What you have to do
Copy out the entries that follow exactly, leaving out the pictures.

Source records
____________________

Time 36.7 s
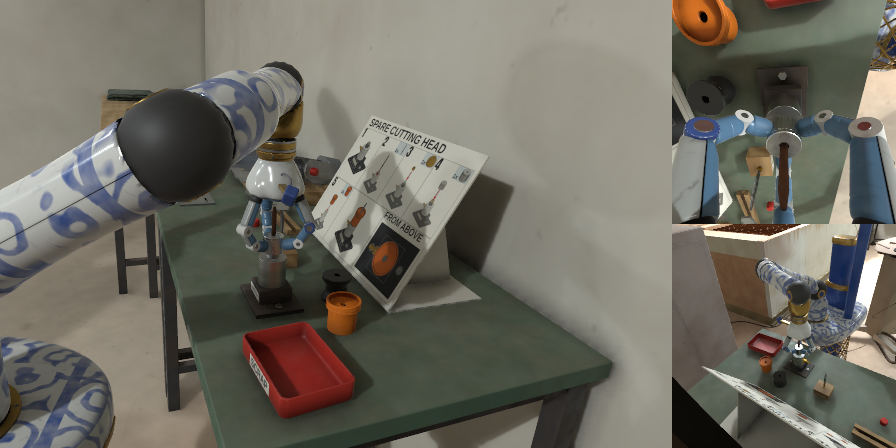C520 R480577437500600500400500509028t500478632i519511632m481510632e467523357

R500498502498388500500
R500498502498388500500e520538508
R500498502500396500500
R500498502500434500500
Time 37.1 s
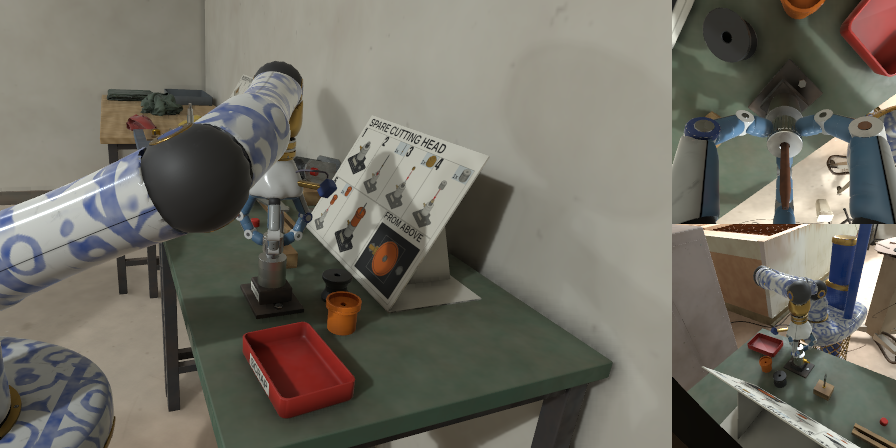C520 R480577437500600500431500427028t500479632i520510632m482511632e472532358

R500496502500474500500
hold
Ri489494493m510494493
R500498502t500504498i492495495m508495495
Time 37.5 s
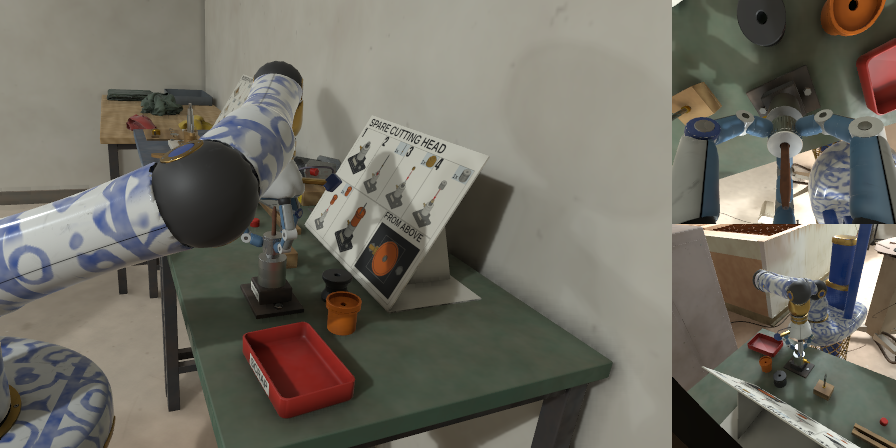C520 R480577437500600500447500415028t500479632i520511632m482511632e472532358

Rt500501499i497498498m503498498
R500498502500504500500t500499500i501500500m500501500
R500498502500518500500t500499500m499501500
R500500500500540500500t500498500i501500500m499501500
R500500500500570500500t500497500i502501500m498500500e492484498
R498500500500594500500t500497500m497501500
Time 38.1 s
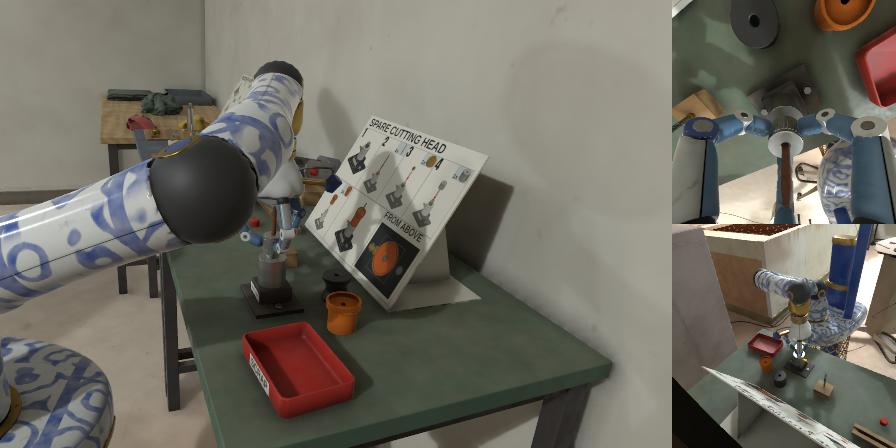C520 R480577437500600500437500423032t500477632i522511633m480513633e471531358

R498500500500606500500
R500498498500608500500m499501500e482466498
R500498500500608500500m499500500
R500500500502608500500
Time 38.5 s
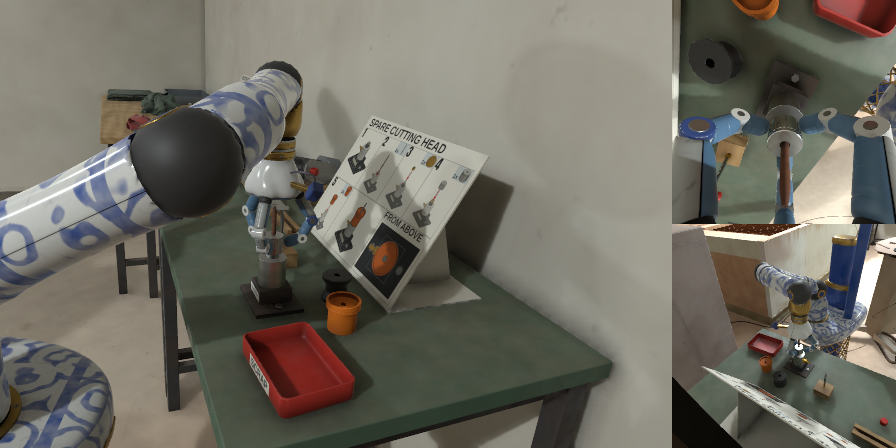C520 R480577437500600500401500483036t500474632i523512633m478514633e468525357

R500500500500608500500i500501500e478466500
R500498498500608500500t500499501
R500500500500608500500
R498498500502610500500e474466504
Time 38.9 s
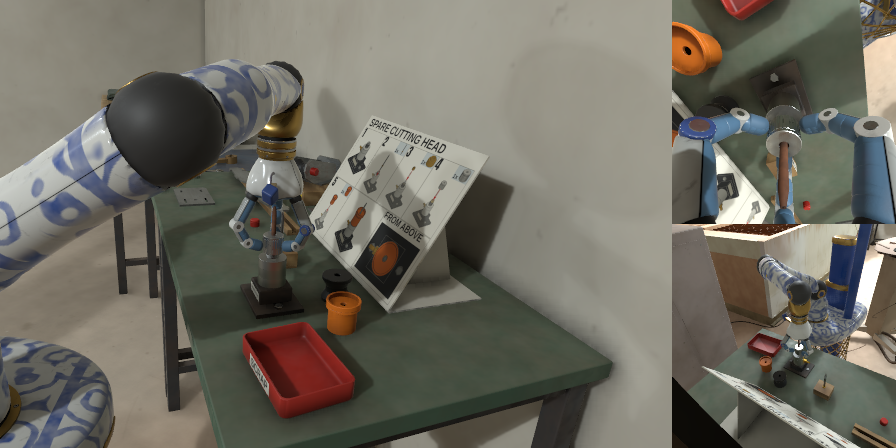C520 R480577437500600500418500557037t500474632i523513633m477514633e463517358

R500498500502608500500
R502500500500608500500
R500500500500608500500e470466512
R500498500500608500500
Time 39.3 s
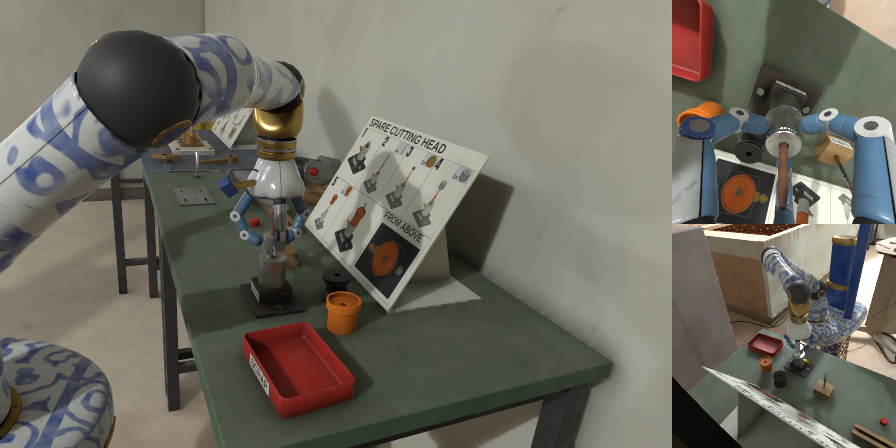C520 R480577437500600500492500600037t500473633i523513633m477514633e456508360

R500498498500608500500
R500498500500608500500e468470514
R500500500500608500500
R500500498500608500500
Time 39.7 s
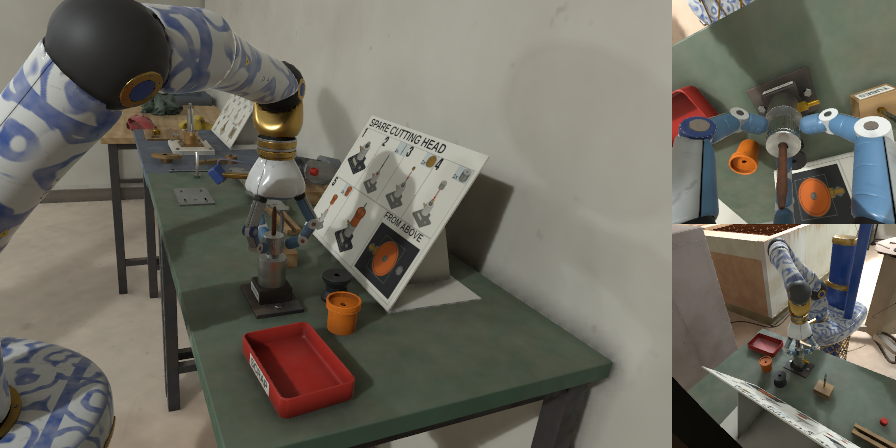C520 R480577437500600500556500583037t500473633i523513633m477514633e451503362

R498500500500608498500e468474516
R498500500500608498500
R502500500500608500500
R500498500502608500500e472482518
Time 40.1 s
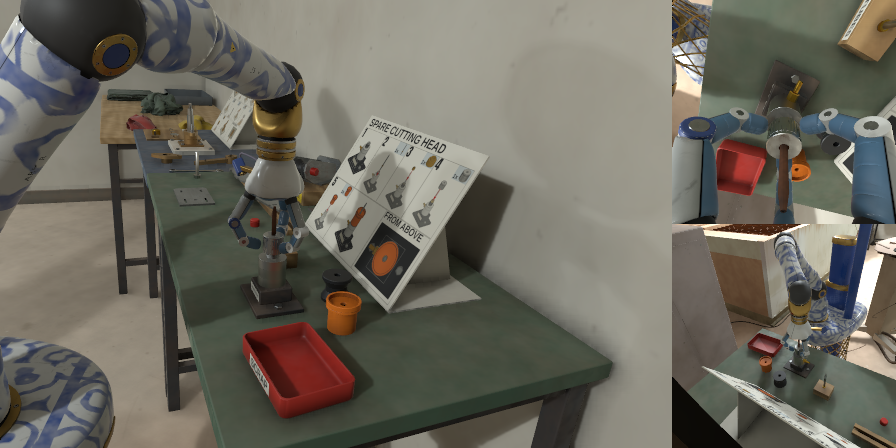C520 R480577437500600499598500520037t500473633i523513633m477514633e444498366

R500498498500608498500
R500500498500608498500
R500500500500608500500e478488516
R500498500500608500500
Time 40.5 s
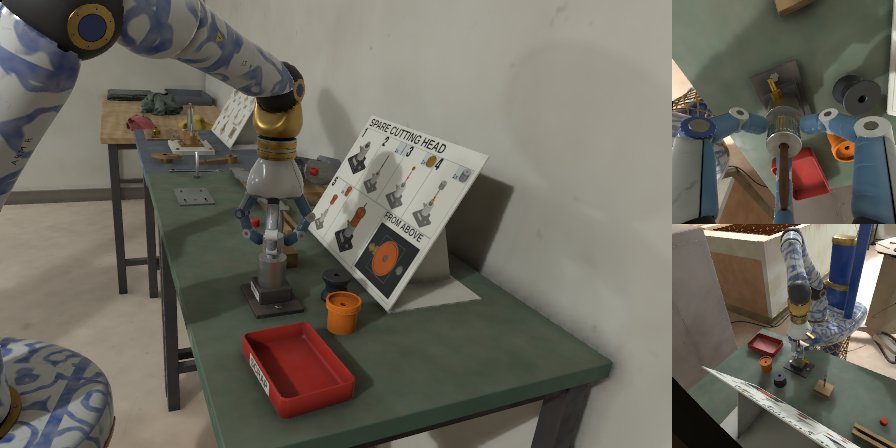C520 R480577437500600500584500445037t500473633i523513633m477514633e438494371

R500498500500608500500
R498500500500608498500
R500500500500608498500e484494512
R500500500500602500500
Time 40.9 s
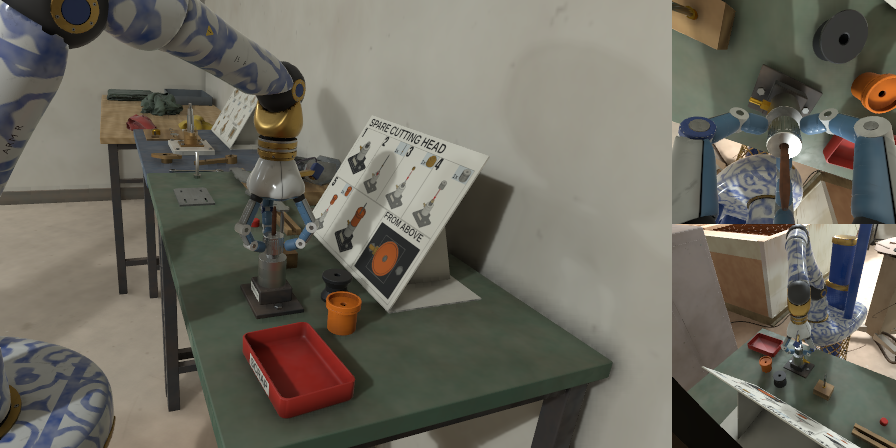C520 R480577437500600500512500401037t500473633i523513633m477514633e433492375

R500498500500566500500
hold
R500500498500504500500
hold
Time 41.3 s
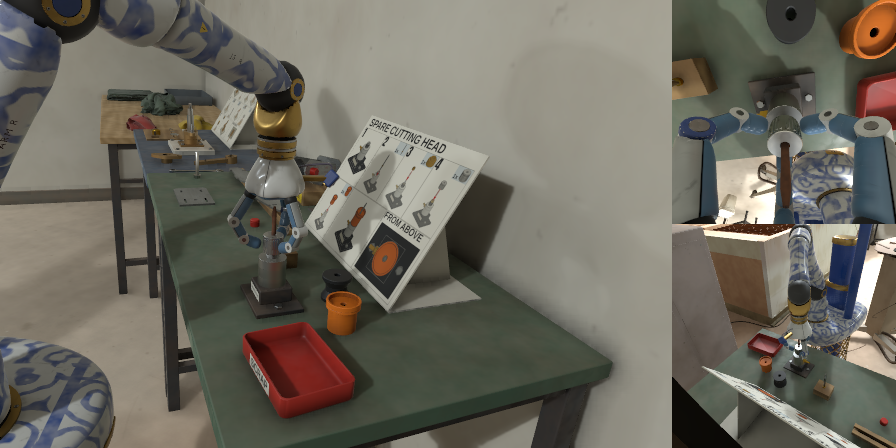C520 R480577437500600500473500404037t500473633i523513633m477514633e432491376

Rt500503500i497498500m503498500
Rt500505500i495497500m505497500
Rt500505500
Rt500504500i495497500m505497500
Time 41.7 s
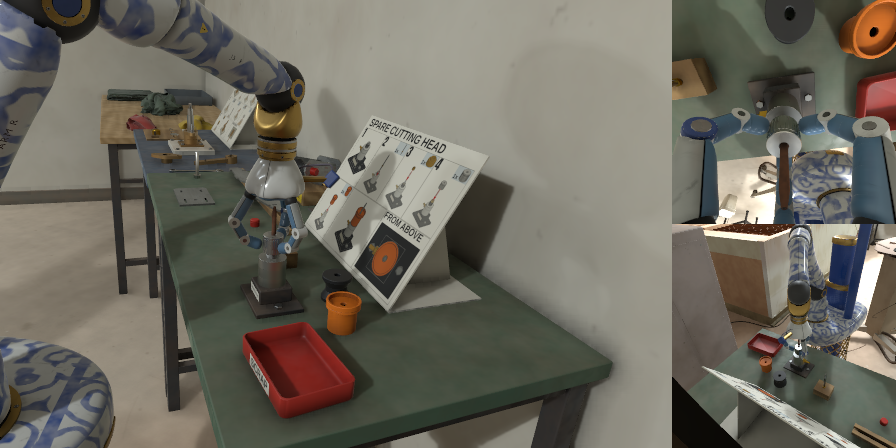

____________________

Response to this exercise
Time 36.7 s
C520 R480577437500600500400500509028t500478632i519511632m481510632e467523357

R500498502498388500500
R500498502498388500500e520538508
R500498502500396500500
R500498502500434500500
Time 37.1 s
C520 R480577437500600500431500427028t500479632i520510632m482511632e472532358

R500496502500474500500
hold
Ri489494493m510494493
R500498502t500504498i492495495m508495495
Time 37.5 s
C520 R480577437500600500447500415028t500479632i520511632m482511632e472532358

Rt500501499i497498498m503498498
R500498502500504500500t500499500i501500500m500501500
R500498502500518500500t500499500m499501500
R500500500500540500500t500498500i501500500m499501500
R500500500500570500500t500497500i502501500m498500500e492484498
R498500500500594500500t500497500m497501500
Time 38.1 s
C520 R480577437500600500437500423032t500477632i522511633m480513633e471531358

R498500500500606500500
R500498498500608500500m499501500e482466498
R500498500500608500500m499500500
R500500500502608500500
Time 38.5 s
C520 R480577437500600500401500483036t500474632i523512633m478514633e468525357

R500500500500608500500i500501500e478466500
R500498498500608500500t500499501
R500500500500608500500
R498498500502610500500e474466504
Time 38.9 s
C520 R480577437500600500418500557037t500474632i523513633m477514633e463517358

R500498500502608500500
R502500500500608500500
R500500500500608500500e470466512
R500498500500608500500
Time 39.3 s
C520 R480577437500600500492500600037t500473633i523513633m477514633e456508360

R500498498500608500500
R500498500500608500500e468470514
R500500500500608500500
R500500498500608500500
Time 39.7 s
C520 R480577437500600500556500583037t500473633i523513633m477514633e451503362

R498500500500608498500e468474516
R498500500500608498500
R502500500500608500500
R500498500502608500500e472482518
Time 40.1 s
C520 R480577437500600499598500520037t500473633i523513633m477514633e444498366

R500498498500608498500
R500500498500608498500
R500500500500608500500e478488516
R500498500500608500500
Time 40.5 s
C520 R480577437500600500584500445037t500473633i523513633m477514633e438494371

R500498500500608500500
R498500500500608498500
R500500500500608498500e484494512
R500500500500602500500
Time 40.9 s
C520 R480577437500600500512500401037t500473633i523513633m477514633e433492375

R500498500500566500500
hold
R500500498500504500500
hold
Time 41.3 s
C520 R480577437500600500473500404037t500473633i523513633m477514633e432491376

Rt500503500i497498500m503498500
Rt500505500i495497500m505497500
Rt500505500
Rt500504500i495497500m505497500
Time 41.7 s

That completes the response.